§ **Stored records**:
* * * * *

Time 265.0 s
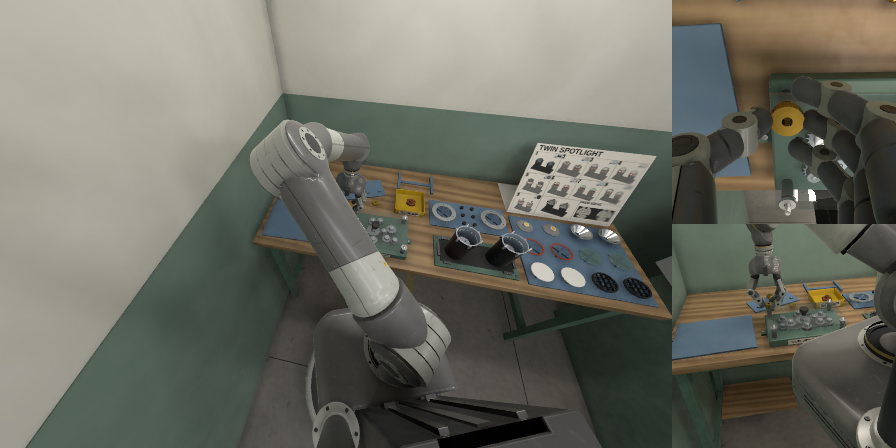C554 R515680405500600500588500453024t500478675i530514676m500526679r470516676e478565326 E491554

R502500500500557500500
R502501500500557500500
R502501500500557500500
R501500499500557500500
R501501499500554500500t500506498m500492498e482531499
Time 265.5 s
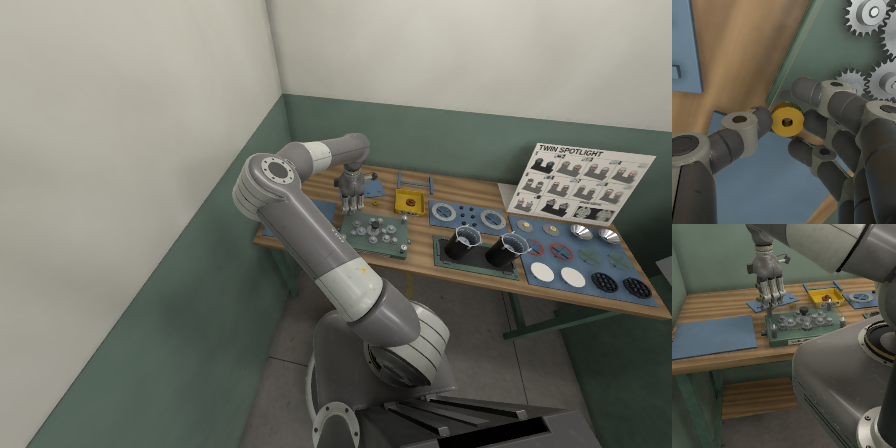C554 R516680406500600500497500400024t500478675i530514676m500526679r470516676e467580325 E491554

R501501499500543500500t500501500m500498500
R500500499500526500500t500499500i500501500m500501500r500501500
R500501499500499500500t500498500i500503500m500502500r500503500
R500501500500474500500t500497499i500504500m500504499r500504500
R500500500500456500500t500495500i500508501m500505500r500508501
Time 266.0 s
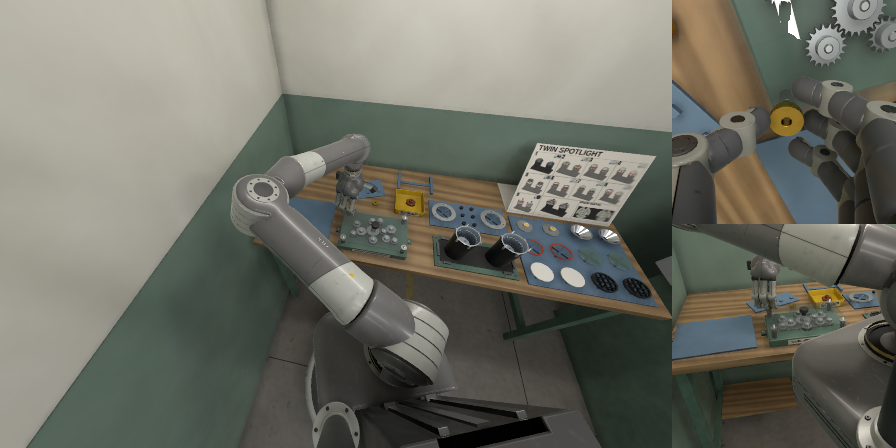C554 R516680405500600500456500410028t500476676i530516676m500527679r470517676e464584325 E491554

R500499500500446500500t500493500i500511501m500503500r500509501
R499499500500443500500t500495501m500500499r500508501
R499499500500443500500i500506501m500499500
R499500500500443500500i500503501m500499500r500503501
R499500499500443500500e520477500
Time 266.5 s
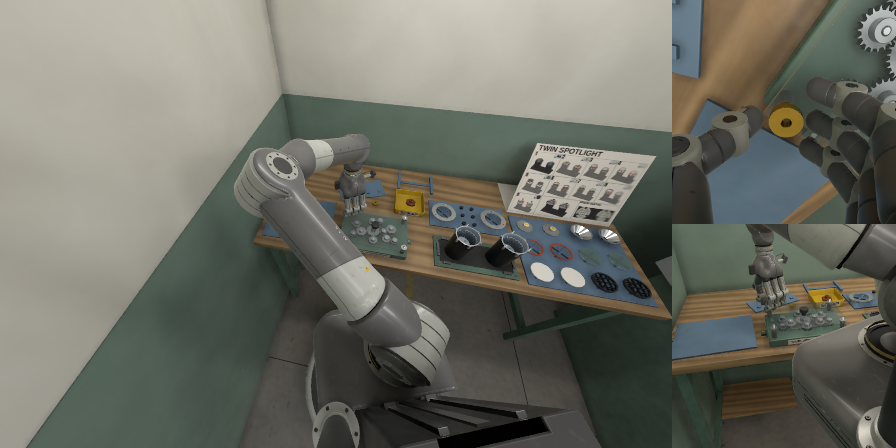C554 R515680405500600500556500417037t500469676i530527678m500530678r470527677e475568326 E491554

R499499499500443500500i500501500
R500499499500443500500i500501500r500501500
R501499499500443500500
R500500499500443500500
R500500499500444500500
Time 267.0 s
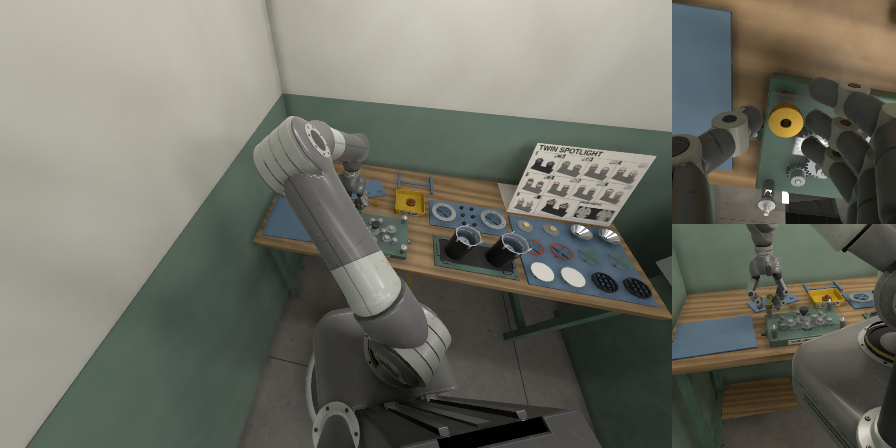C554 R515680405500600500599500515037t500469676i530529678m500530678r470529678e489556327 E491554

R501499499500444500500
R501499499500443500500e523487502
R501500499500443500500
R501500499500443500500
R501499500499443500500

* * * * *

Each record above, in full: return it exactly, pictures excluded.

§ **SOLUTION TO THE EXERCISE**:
Time 265.0 s
C554 R515680405500600500588500453024t500478675i530514676m500526679r470516676e478565326 E491554

R502500500500557500500
R502501500500557500500
R502501500500557500500
R501500499500557500500
R501501499500554500500t500506498m500492498e482531499
Time 265.5 s
C554 R516680406500600500497500400024t500478675i530514676m500526679r470516676e467580325 E491554

R501501499500543500500t500501500m500498500
R500500499500526500500t500499500i500501500m500501500r500501500
R500501499500499500500t500498500i500503500m500502500r500503500
R500501500500474500500t500497499i500504500m500504499r500504500
R500500500500456500500t500495500i500508501m500505500r500508501
Time 266.0 s
C554 R516680405500600500456500410028t500476676i530516676m500527679r470517676e464584325 E491554

R500499500500446500500t500493500i500511501m500503500r500509501
R499499500500443500500t500495501m500500499r500508501
R499499500500443500500i500506501m500499500
R499500500500443500500i500503501m500499500r500503501
R499500499500443500500e520477500
Time 266.5 s
C554 R515680405500600500556500417037t500469676i530527678m500530678r470527677e475568326 E491554

R499499499500443500500i500501500
R500499499500443500500i500501500r500501500
R501499499500443500500
R500500499500443500500
R500500499500444500500
Time 267.0 s
C554 R515680405500600500599500515037t500469676i530529678m500530678r470529678e489556327 E491554

R501499499500444500500
R501499499500443500500e523487502
R501500499500443500500
R501500499500443500500
R501499500499443500500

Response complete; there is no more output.